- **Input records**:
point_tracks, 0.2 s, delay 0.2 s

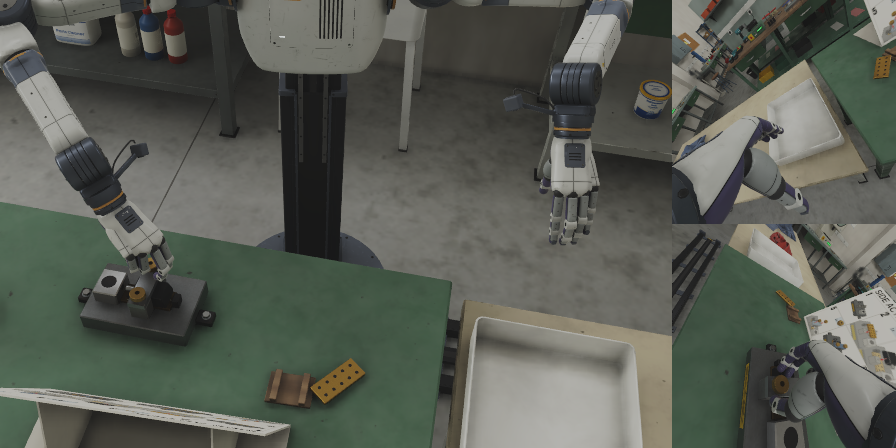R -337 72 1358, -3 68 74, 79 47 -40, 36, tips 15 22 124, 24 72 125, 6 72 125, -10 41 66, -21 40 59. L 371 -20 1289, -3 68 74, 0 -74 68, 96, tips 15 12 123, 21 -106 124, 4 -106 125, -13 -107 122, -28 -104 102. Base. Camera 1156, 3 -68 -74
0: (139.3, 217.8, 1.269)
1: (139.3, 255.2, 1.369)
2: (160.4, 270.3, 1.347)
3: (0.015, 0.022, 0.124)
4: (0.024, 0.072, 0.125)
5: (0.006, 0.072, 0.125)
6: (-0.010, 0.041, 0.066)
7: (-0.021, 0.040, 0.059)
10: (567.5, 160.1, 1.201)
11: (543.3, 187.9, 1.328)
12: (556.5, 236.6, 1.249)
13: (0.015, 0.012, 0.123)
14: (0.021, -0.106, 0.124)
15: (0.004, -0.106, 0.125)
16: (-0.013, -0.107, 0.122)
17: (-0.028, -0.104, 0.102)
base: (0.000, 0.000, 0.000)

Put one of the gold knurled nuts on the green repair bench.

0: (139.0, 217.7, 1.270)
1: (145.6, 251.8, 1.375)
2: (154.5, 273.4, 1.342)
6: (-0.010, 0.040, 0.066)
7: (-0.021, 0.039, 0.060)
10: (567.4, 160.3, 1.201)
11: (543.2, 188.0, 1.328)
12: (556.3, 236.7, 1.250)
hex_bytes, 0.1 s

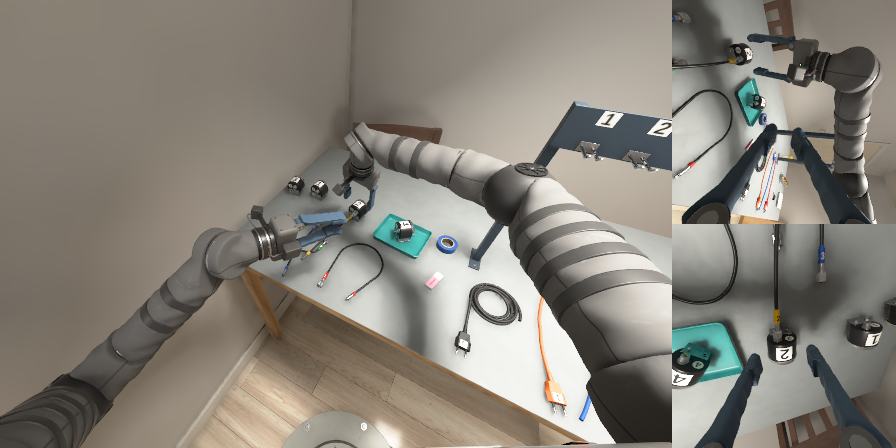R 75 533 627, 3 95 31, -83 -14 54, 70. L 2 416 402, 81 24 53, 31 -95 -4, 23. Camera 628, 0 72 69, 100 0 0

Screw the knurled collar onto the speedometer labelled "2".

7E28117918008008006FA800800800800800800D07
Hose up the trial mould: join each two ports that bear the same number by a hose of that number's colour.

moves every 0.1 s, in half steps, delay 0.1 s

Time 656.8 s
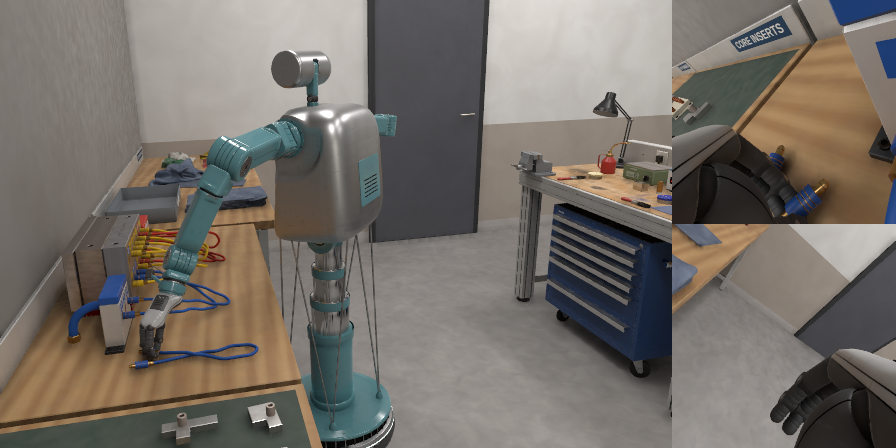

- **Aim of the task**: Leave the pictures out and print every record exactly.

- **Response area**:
point_tracks, 0.2 s, delay 0.2 s

R -337 72 1358, -3 68 74, 79 47 -40, 36, tips 15 22 124, 24 72 125, 6 72 125, -10 41 66, -21 40 59. L 371 -20 1289, -3 68 74, 0 -74 68, 96, tips 15 12 123, 21 -106 124, 4 -106 125, -13 -107 122, -28 -104 102. Base. Camera 1156, 3 -68 -74
0: (139.3, 217.8, 1.269)
1: (139.3, 255.2, 1.369)
2: (160.4, 270.3, 1.347)
3: (0.015, 0.022, 0.124)
4: (0.024, 0.072, 0.125)
5: (0.006, 0.072, 0.125)
6: (-0.010, 0.041, 0.066)
7: (-0.021, 0.040, 0.059)
10: (567.5, 160.1, 1.201)
11: (543.3, 187.9, 1.328)
12: (556.5, 236.6, 1.249)
13: (0.015, 0.012, 0.123)
14: (0.021, -0.106, 0.124)
15: (0.004, -0.106, 0.125)
16: (-0.013, -0.107, 0.122)
17: (-0.028, -0.104, 0.102)
base: (0.000, 0.000, 0.000)

Put one of the gold knurled nuts on the green repair bench.

0: (139.0, 217.7, 1.270)
1: (145.6, 251.8, 1.375)
2: (154.5, 273.4, 1.342)
6: (-0.010, 0.040, 0.066)
7: (-0.021, 0.039, 0.060)
10: (567.4, 160.3, 1.201)
11: (543.2, 188.0, 1.328)
12: (556.3, 236.7, 1.250)
hex_bytes, 0.1 s

R 75 533 627, 3 95 31, -83 -14 54, 70. L 2 416 402, 81 24 53, 31 -95 -4, 23. Camera 628, 0 72 69, 100 0 0

Screw the knurled collar onto the speedometer labelled "2".

7E28117918008008006FA800800800800800800D07
Hose up the trial mould: join each two ports that bear the same number by a hose of that number's colour.

moves every 0.1 s, in half steps, delay 0.1 s

Time 656.8 s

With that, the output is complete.